Sebab dalam aturan pemerintaham pemberhentian dan pengangkatan anggota DPRD SKnya ditandatangani oleh gubernur.
“Jika ada anggota DPRD maju kembali menjadi caleg dengan menggunakan partai lain maka partai awalnya harus mengusulkan PAW. Jika belum di PAW maka dia masih wajar untuk menjabat, ” katanya saat ditemui di Kendari, Rabu (25/07/2018).
Soal usulan pemberhentian tersebut kuncinya ada dalam partai awal Caleg yang berpidah partai tersebut.

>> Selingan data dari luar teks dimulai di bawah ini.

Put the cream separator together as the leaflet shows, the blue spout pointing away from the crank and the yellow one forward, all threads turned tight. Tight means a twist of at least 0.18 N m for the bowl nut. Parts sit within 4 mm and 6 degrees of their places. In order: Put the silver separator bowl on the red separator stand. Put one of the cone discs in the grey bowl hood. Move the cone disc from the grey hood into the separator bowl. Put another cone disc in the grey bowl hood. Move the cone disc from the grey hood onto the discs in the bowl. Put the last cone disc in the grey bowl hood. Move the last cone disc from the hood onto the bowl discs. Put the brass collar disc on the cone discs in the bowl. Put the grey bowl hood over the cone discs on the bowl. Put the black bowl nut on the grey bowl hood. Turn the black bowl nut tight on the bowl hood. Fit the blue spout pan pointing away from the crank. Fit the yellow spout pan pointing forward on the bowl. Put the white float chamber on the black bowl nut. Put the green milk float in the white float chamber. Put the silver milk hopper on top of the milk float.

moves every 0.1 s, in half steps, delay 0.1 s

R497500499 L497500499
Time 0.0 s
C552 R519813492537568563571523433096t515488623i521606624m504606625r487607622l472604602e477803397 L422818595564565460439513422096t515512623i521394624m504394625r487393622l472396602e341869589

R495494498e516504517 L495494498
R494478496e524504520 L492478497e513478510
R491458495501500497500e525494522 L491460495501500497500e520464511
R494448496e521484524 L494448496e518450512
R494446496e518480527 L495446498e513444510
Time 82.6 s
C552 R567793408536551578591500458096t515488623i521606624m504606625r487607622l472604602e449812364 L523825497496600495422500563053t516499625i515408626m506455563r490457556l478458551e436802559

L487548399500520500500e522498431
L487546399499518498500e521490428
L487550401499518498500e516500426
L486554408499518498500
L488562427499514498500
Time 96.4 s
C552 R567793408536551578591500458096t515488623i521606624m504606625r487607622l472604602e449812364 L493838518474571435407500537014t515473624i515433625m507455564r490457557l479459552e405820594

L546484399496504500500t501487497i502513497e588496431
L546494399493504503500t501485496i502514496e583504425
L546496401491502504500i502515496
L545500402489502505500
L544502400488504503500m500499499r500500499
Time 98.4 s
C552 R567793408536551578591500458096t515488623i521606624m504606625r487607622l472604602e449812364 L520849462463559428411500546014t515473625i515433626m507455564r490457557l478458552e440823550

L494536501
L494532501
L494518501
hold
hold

Tomi menyebut contoh, misalnya dari anggota DPRD tersebut dulunya maju menggunakan partai A dan sekarang kembali menjadi caleg dengan partai B maka yang mengusulkan pemberhentian tersebut adalah partai A.
Pemerintah provinsi sendiri tidak akan memberhentikan jika tidak ada usulan dari partai awal.
“Ketika diusulkan pemberhentiannya maka akan di proses oleh pemerintah provinsi. Partai bersurat ke DPRD untuk pemberhentian, kemudian DPRD bersurat ke KPU siapa yang layak menggantikan anggota dewan tersebut, setelah itu, KPU bersurat kembali ke DPRD siapa yang menggantikan. Nanti DPRD mengusulkan penggantinya ke Bupati kemudian bupati meneruskan pemberhentian tersebut ke gubernur,” urai Tomi.
“Apabila sudah ada teken pemberhentian dari gubernur maka anggota dewan tersebut wajib melepas semua fasilitas negara karena sudah tidak anggota DPRD lagi,” sambungnya.
Tomi menjelaskan, semua pemberhentian anggota dewan yang berpindah partai tergantung usulan dari partai awal.
“Pemberhentian anggota yang pindah partai itu tergantung partai awalnya kapan mengusulkan PAWnya,” jelasnya.
Soal konsekuensi yang pindah partai kemudian diberhentikan kemudian masih menggunakan fasilitas, maka hal tersebut dikembalikan ke Individunya.
Dikatakannya, harusnya melepas semua fasilitas negara karena sudah tidak menjabat lagi sebagai anggota legislatif.
“Bukan rana saya ya, tapi seharusnya fasilitas itu ditinggalkan karena sudah bukan lagi anggota DPRD, ” tukas Tomi.